Storing and Reheating
For best results, store the patties, buns, and toppings separately. Place patties in an airtight container. Store in the fridge and consume within 2 days to retain its freshness. To freeze hamburger patties, place in a freezer-safe bag (preferably vacummed-sealed) and freeze for up to 3 months.
Holly’s Tips for the Perfect Cheeseburgers:
Whether you’re using a cast-iron skillet, griddle or grill, these tips will help you get perfect results every time:
- Don’t Overcook: Overcooked burgers will dry out. Use a digital thermometer to cook to your preferred doneness—refer to the temperature guide below.

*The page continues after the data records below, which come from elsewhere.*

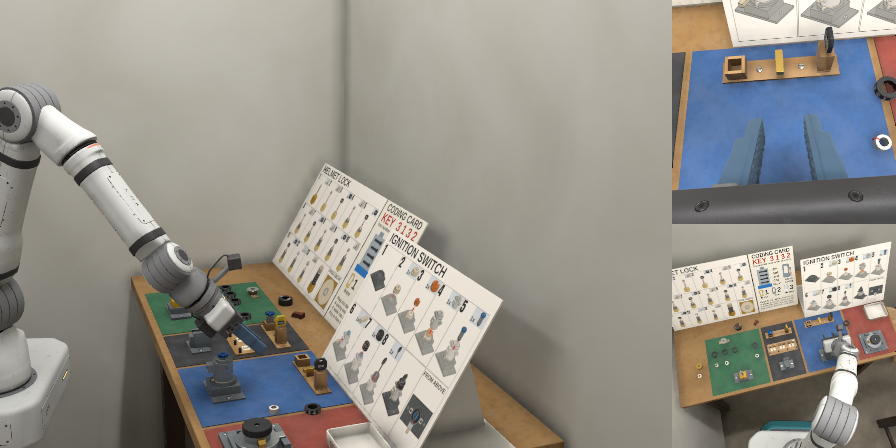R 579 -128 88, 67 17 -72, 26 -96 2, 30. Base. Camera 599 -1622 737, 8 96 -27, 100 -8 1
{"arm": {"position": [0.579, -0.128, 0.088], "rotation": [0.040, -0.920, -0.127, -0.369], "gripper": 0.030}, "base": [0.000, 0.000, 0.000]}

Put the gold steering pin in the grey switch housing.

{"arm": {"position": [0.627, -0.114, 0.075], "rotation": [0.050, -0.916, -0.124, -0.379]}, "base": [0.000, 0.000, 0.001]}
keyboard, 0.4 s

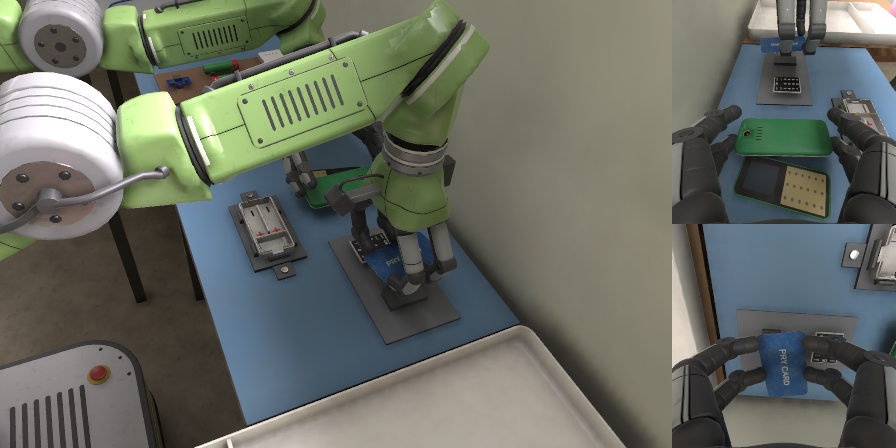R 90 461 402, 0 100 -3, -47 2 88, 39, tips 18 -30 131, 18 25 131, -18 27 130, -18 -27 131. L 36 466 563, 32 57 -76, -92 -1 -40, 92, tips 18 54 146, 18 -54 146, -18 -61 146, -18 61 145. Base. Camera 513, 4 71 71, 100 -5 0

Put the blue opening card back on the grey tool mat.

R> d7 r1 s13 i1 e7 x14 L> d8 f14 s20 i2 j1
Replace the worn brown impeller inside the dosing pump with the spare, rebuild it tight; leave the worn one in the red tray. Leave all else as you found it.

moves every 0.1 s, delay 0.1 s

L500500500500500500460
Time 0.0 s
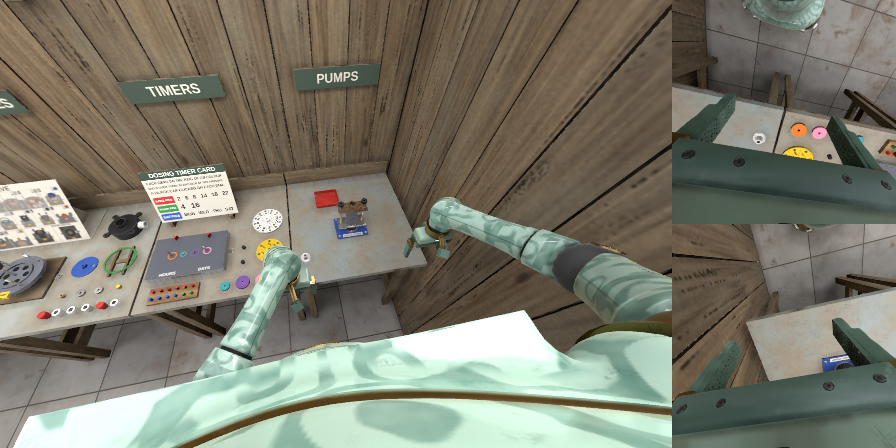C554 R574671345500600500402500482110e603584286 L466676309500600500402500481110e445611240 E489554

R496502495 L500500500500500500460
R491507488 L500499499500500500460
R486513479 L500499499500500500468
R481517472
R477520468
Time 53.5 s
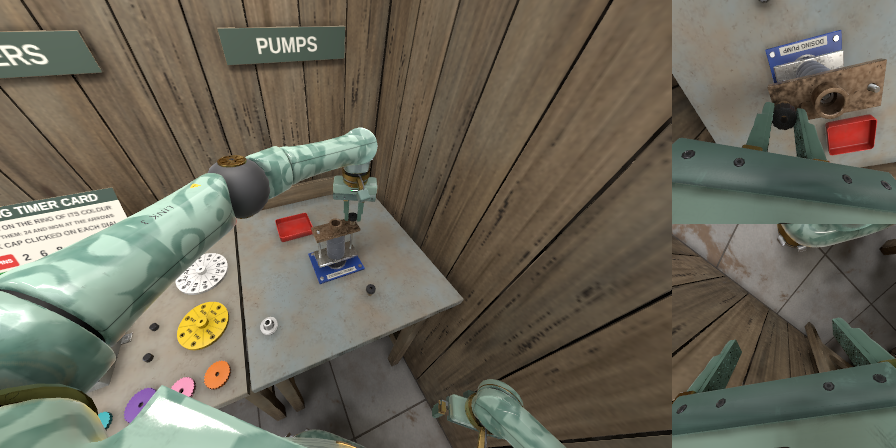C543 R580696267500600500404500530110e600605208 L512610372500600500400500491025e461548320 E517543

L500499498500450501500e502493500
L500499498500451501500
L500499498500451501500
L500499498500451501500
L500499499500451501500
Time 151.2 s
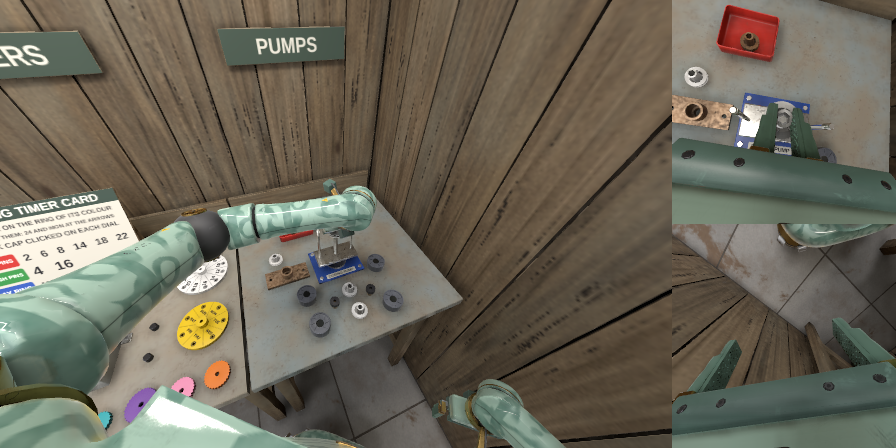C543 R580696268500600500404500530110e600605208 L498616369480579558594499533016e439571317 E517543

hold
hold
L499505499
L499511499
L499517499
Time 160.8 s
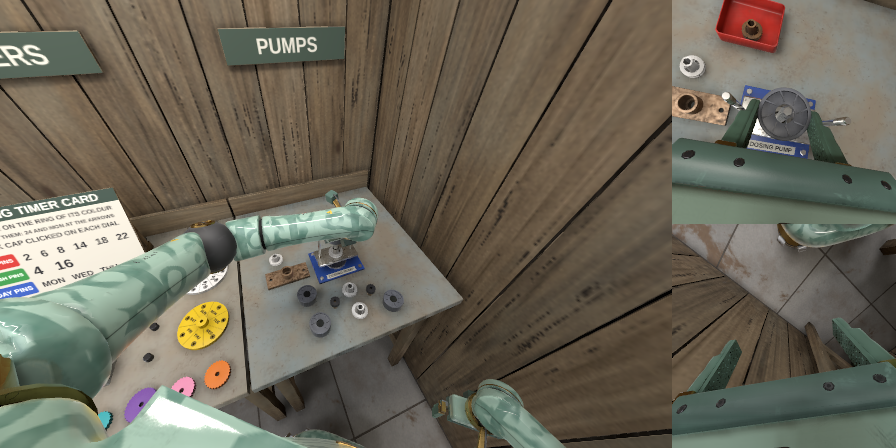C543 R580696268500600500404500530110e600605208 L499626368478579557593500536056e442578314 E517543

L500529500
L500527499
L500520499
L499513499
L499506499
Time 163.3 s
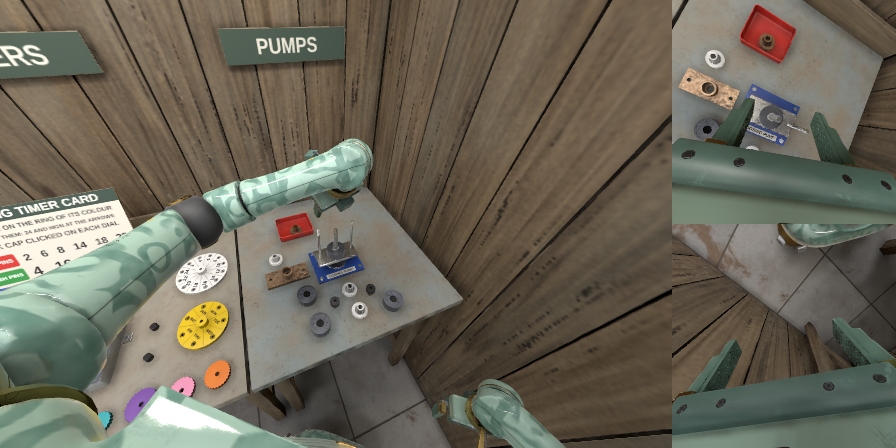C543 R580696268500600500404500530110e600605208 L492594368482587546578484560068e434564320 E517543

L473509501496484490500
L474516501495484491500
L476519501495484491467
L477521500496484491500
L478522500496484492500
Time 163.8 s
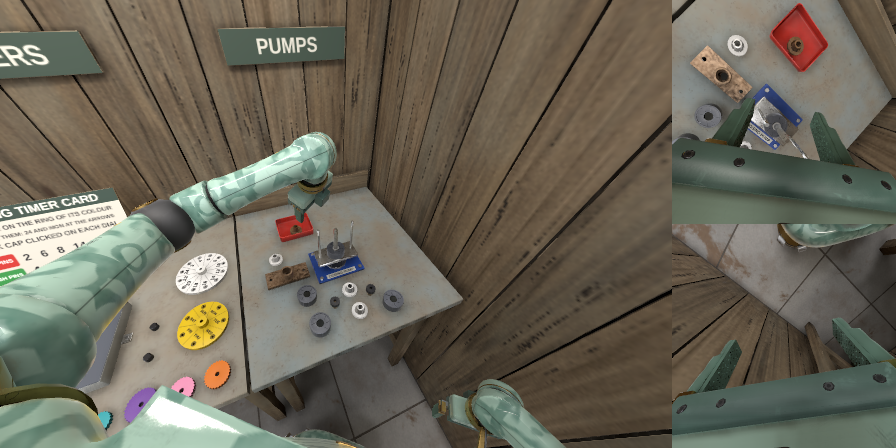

- Hands Off: Avoid pressing the burgers while they cook; it forces out the juices. Also, resist flipping them repeatedly. Let them cook fully on one side before flipping once to finish.

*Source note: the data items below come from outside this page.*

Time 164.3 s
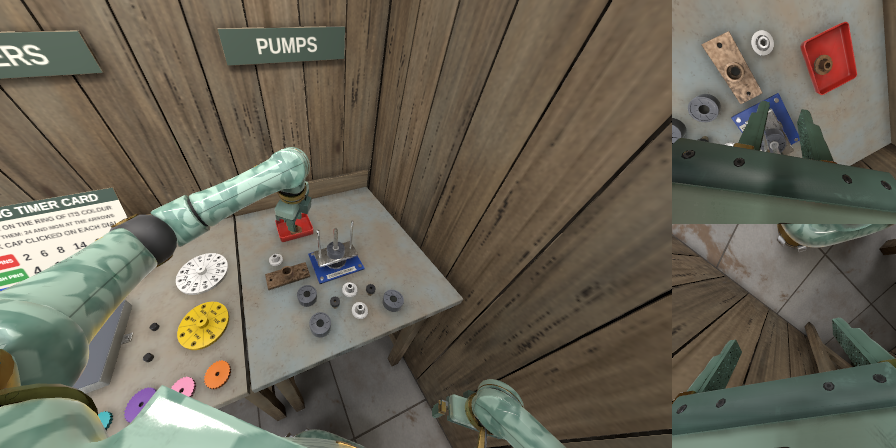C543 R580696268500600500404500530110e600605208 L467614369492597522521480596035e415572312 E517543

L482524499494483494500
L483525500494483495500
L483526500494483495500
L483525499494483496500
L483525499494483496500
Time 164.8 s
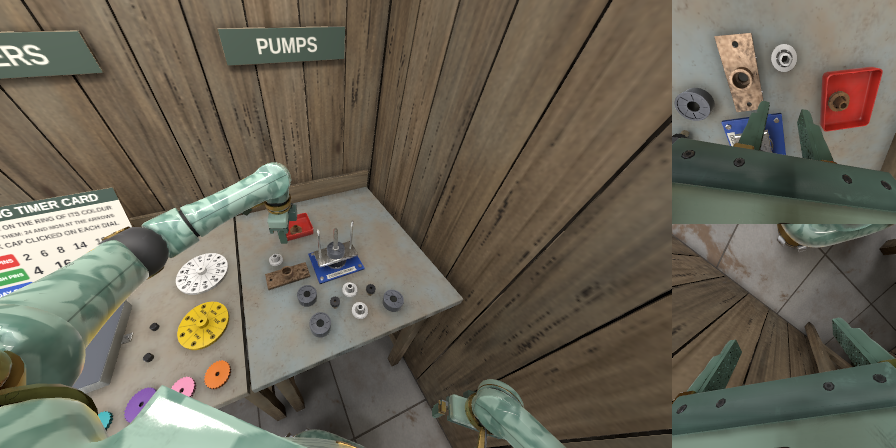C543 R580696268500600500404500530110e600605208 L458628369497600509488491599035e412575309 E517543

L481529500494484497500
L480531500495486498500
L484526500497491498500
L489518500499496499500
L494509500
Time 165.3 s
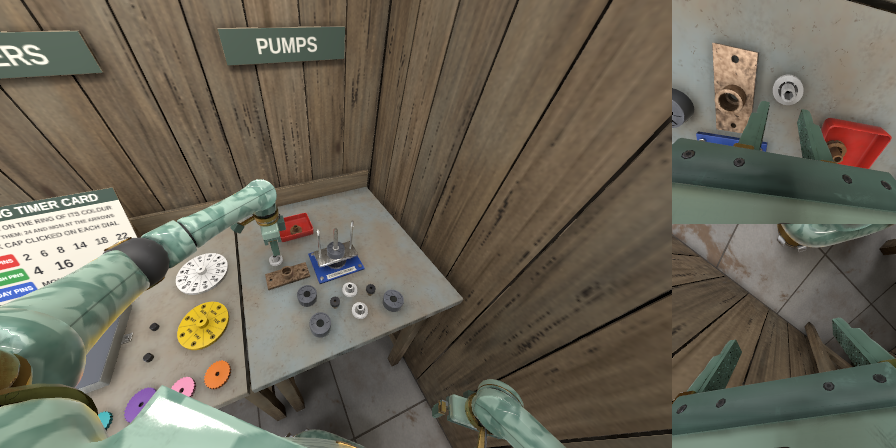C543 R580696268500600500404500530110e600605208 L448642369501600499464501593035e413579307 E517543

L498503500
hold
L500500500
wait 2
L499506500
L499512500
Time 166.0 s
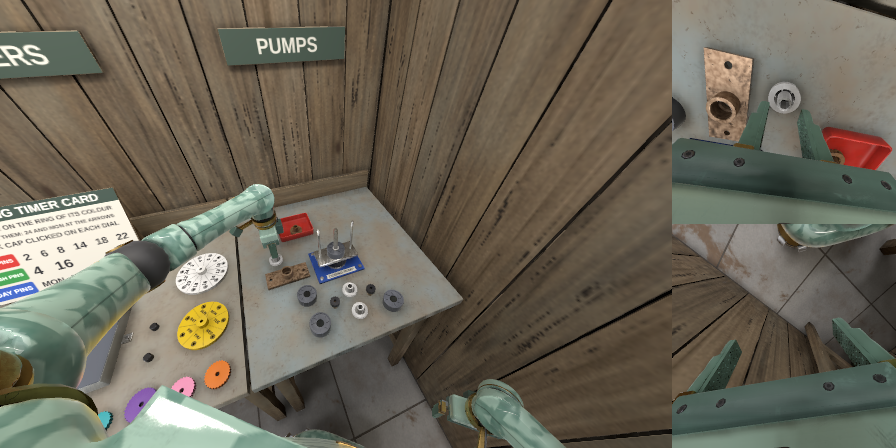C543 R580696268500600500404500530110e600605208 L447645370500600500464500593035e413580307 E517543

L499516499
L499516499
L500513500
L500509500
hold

- Cook Time: Typically, 3–4 minutes per side, depending on the thickness and desired doneness.

Burger Internal Temperatures Guide
Many people unintentionally overcook their burgers. Use this quick guide to achieve your preferred level of doneness:
- 120°F – Rare: Bright red center, cool and very soft; essentially raw.
- 130°F – Medium-Rare: Warm, red-pink center; juicy and tender.
- 140°F – Medium: Slightly pink center; balanced juiciness.
- 150°F – Medium-Well: Mostly gray with a hint of pink; noticeably drier.
- 160°F – Well-Done: Fully cooked through; little to no moisture.
Serving Suggestions
This recipe makes 6 mouthwatering cheeseburgers, perfect for a family meal or gathering with friends. Simply double or triple the recipe to serve more!
Similar Recipes
Craving another iconic bite? Try my crowd-pleasing Cheeseburger Sliders.
In the mood for a fast-food favorite? Everyone loves In-N-Out Cheeseburgers.
Need the perfect party appetizer? My Western Cheeseburger Sliders are always a hit.
Want a lighter option? My Grilled Cheeseburger Wraps hit the spot, but easy on the calories.
Looking for something extra hearty? Serve Chili Cheeseburgers as the ultimate comfort food at your next gathering or party.


The Best Ever Cheeseburgers
Ingredients
Burger (Fry) Sauce
- 1/2 cup mayonnaise
- 1/3 cup ketchup
- 1 Tablespoon dill pickle juice
- 3/4 teaspoon Worcestershire sauce
- 1/2 teaspoon paprika
- 1/8 teaspoon cayenne pepper
Cheeseburgers
- 2 pounds ground beef, 20% fat
- Kosher salt and freshly ground black pepper to taste
- 2 Tablespoons salted butter divided
- 6 slices cheddar cheese (or your favorite cheese)
Toppings
- 6 Brioche hamburger buns
- Green leaf lettuce
- Sliced tomato
- Sliced red onion
- Dill pickle hamburger chips
Instructions
Burger (Fry) Sauce
- Place the mayo and ketchup in a medium-size bowl. Whisk to combine. Add the dill pickle juice, Worcestershire sauce, paprika, and cayenne pepper. Whisk again to combine well. Cover bowl and place in fridge while you prepare the cheeseburgers.
For the Cheeseburgers
- Gently form the ground beef into six 1-inch-thick patties. Place the patties on a large platter and season generously with salt and pepper, on each side.
- Melt 1 Tablespoon of the butter, in a large cast iron skillet, over medium-high heat. Place only 3 of the patties in the skillet and cook until lightly charred or until desired doneness, about 4 minutes per side. Top with cheese and allow to melt. (You can place these patties in a 200-degree F. oven to keep warm, while the other patties cook.)
- Repeat the cooking process in the skillet with remaining patties and cheese. Serve cheeseburgers on toasted brioche hamburger buns with burger sauce and desired toppings. Enjoy!